CAPÍTULO IX
—Es un estúpido con placa de policía —rezongó Mac Kenna, dejando de acariciar a Lizzy por unos instantes.
La muchacha se irguió un poco en el diván. Necesitó hacer una cabriola mental para captar el motivo del súbito estallido de Frank. Recordó lo que habían estado hablando antes y murmuró:
—Para nosotros todo esto ha dejado de importarnos ya, amor. Recuerda lo que me has prometido.
—De acuerdo, de acuerdo; pero no puedo quitarme de la cabeza a ese tonto. Le he repetido una y otra vez que hay alguien en la sombra, alguien más importante que Bierce… Y ni siquiera me ha hecho caso. Todo lo que él desea es cerrar el caso y aguardar las felicitaciones… ¡Vaya policía!
Ella estiró el cuello y sus labios rozaron los de su amado. Fue una larga y suave caricia que casi consiguió borrar por completo aquella especie de obsesión que atormentaba al hombre.

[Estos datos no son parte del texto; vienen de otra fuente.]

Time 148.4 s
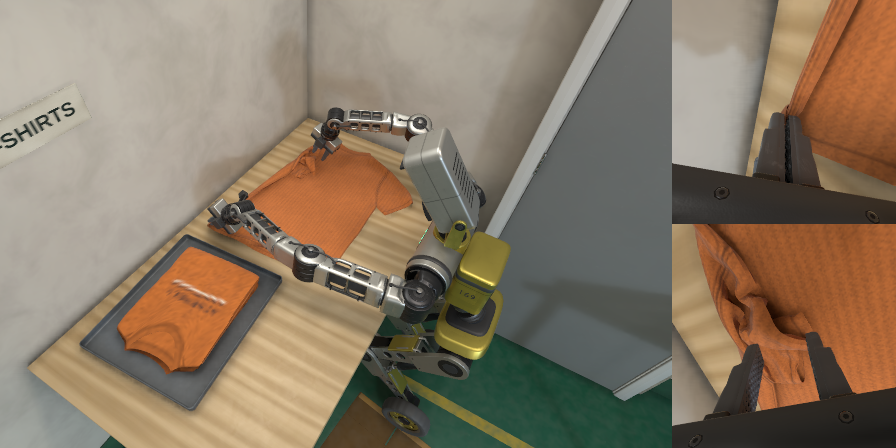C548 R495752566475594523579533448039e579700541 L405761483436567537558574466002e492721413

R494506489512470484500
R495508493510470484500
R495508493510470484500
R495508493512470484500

Casi, solamente.
Mac Kenna le rodeó la cintura con sus manazas de gigante y la aprisionó contra sí, devolviéndole el beso, hundiéndose en la vorágine de aquel amor que había hecho el milagro de arrancarle de una vida equivocada y peligrosa. Se dejó ganar por la suavidad de los labios húmedos, por el temblor del grácil cuerpo y por todo el cúmulo de sensaciones que ella le ofrecía con su amor.

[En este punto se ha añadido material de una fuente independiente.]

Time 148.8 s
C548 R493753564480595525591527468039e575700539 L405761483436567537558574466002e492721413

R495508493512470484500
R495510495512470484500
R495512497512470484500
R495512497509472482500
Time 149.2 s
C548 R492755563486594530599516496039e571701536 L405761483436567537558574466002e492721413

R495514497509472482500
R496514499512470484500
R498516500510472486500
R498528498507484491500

Más, en el fondo de su mente, como una nebulosa oscura e inquietante, siguió flotando la sombra de algo inconcluso, una especie de amenaza indefinida y letal que pudiera desencadenarse en cualquier instante como una súbita tormenta.
Ninguno de los dos se preocupó de encender la luz, de manera que a medida que el día fue declinando, una creciente oscuridad invadió la estancia a pesar de la abierta ventana, al otro lado de la cual, sobre los altos edificios, comenzaron a parpadear los multicolores anuncios luminosos derramando su lechosa luz a lo largo de las fachadas, sobre las casas más bajas, arrancando brillos de bronce a las escaleras de escape metálicas…
Ninguno de los dos advirtió el paso del día a la noche. Su mundo se había reducido al espacio concreto de las paredes que les ofrecían el refugio adecuado a su amor, la independencia que anhelaban, lejos de miradas indiscretas.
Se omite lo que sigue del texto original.